The ultrafiltration system for treatment of coal mine water includes an intermediate water pool, an ultrafiltration membrane pool, an adjustment pool, a water production pool, and a water removal pool; wherein the ultrafiltration membrane pool is connected to the intermediate water pool through a water inlet valve and a water inlet pump, connected to the water production pool through a backwashing valve and a backwashing pump, and connected to the water removal pool through a water production valve and water production pump, and the adjustment pool is connected to the ultrafiltration membrane pool; and an ultrafiltration membrane assembly and a cleaning device are disposed in the ultrafiltration membrane pool, an aeration tube is disposed in the ultrafiltration membrane pool below the ultrafiltration membrane assembly, the aeration tube is connected to a blower, and a water production channel in a ceramic membrane assembly is connected to the water production pool.

Claims

1. An ultrafiltration system for advanced treatment of coal mine water, comprising: an intermediate water pool; an ultrafiltration membrane pool; an adjustment pool; a water production pool; and a water removal pool, wherein the ultrafiltration membrane pool is connected to the intermediate water pool through a water inlet valve and a water inlet pump, connected to the water production pool through a backwashing valve and a backwashing pump, and connected to the water removal pool through a water production valve and water production pump, and the adjustment pool is connected to the ultrafiltration membrane pool through a drain valve disposed at a bottom of a side surface of the ultrafiltration membrane pool; and a ceramic membrane assembly and a cleaning device are disposed in the ultrafiltration membrane pool, an aeration tube is disposed in the ultrafiltration membrane pool below the ultrafiltration membrane assembly, the aeration tube is connected to a blower through an intake valve, and a water production channel in the ceramic membrane assembly is connected to the water production pool through a pipe.

2. The ultrafiltration system for advanced treatment of coal mine water of claim 1, wherein an overflow pipe is disposed on a side wall at an upper part of the ultrafiltration membrane pool, and the overflow pipe is connected to the adjustment pool.

3. The ultrafiltration system for advanced treatment of coal mine water of claim 1, wherein the cleaning device is an ultrasonic generator.

4. The ultrafiltration system for advanced treatment of coal mine water of claim 2, wherein the cleaning device is an ultrasonic generator.

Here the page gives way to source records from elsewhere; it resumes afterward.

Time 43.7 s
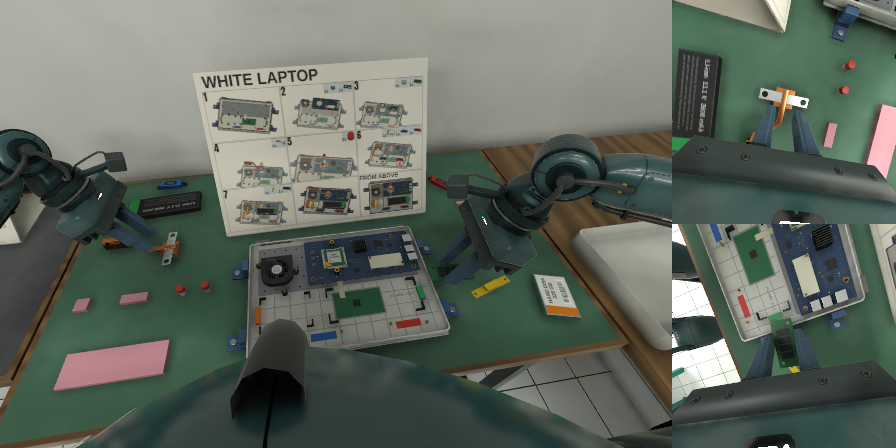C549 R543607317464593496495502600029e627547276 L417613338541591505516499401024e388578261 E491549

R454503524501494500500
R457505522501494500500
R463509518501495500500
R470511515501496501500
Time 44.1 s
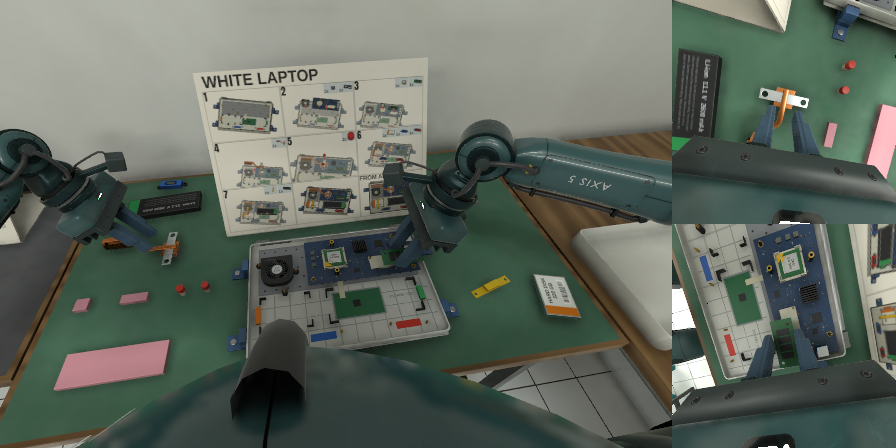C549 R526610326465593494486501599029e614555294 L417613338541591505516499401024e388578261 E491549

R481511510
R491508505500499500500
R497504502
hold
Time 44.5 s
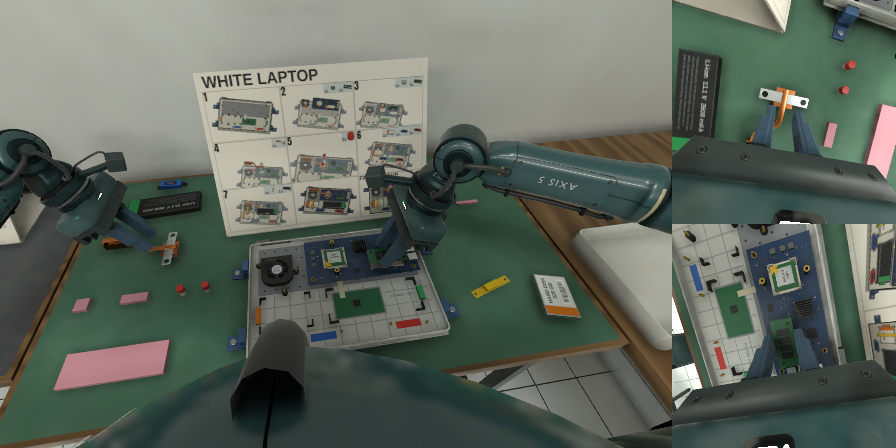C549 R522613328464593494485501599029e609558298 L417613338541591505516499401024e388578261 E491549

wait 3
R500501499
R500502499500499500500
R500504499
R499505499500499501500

5. The ultrafiltration system for advanced treatment of coal mine water of claim 1, wherein the cleaning device is mounted on the side wall of the ultrafiltration membrane pool.

6. The ultrafiltration system for advanced treatment of coal mine water of claim 2, wherein the cleaning device is mounted on the side wall of the ultrafiltration membrane pool.

7. The ultrafiltration system for advanced treatment of coal mine water of claim 1, wherein the ultrafiltration membrane assembly is a flat-sheet ceramic membrane with an aperture of 100 nm to 200 nm.

8. The ultrafiltration system for advanced treatment of coal mine water of claim 2, wherein the ultrafiltration membrane assembly is a flat-sheet ceramic membrane with an aperture of 100 nm to 200 nm.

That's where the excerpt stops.